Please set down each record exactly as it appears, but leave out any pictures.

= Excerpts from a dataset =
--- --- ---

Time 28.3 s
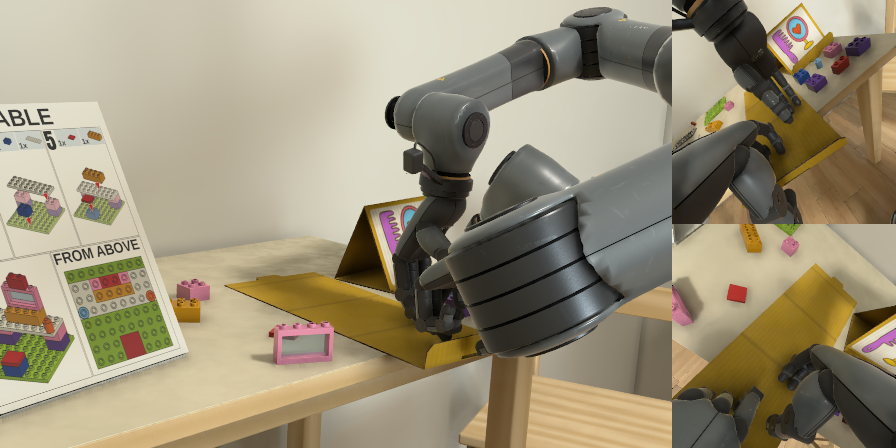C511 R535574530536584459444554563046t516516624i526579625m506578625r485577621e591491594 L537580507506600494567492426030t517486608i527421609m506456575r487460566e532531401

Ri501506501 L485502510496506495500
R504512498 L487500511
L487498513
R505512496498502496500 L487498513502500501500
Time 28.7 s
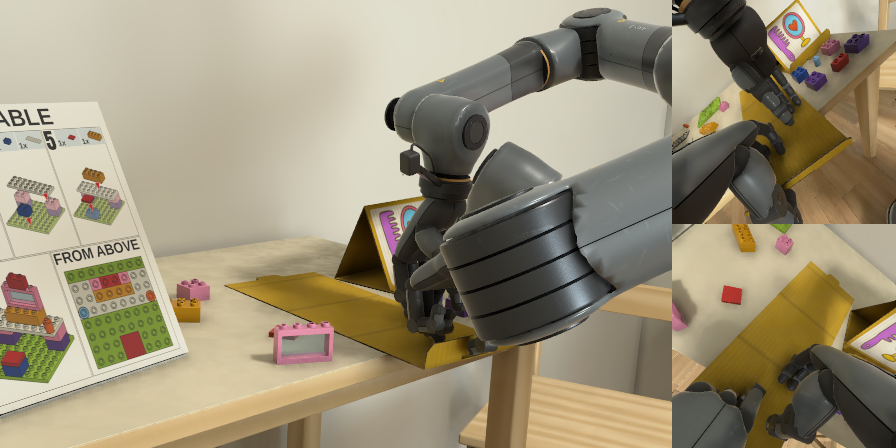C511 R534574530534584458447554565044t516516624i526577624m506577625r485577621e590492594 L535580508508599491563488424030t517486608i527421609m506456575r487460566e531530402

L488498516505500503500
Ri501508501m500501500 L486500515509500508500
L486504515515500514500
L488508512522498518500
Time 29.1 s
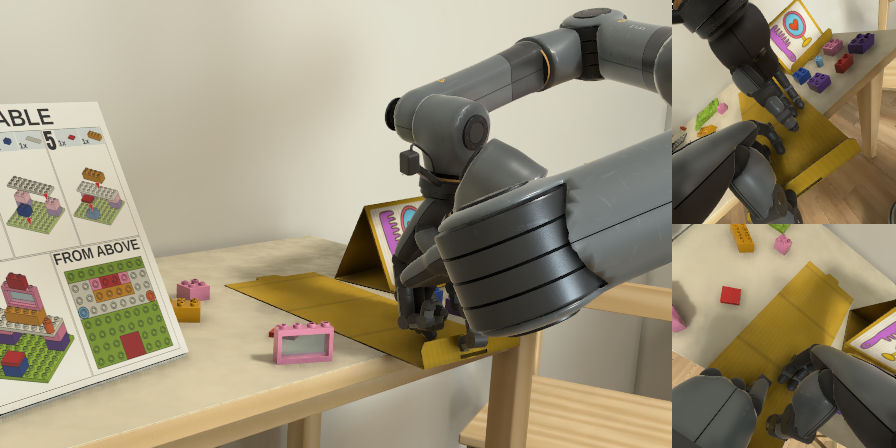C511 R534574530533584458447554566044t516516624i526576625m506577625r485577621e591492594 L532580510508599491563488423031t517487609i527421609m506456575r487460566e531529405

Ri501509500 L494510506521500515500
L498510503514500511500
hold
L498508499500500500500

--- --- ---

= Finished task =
Time 28.3 s
C511 R535574530536584459444554563046t516516624i526579625m506578625r485577621e591491594 L537580507506600494567492426030t517486608i527421609m506456575r487460566e532531401

Ri501506501 L485502510496506495500
R504512498 L487500511
L487498513
R505512496498502496500 L487498513502500501500
Time 28.7 s
C511 R534574530534584458447554565044t516516624i526577624m506577625r485577621e590492594 L535580508508599491563488424030t517486608i527421609m506456575r487460566e531530402

L488498516505500503500
Ri501508501m500501500 L486500515509500508500
L486504515515500514500
L488508512522498518500
Time 29.1 s
C511 R534574530533584458447554566044t516516624i526576625m506577625r485577621e591492594 L532580510508599491563488423031t517487609i527421609m506456575r487460566e531529405

Ri501509500 L494510506521500515500
L498510503514500511500
hold
L498508499500500500500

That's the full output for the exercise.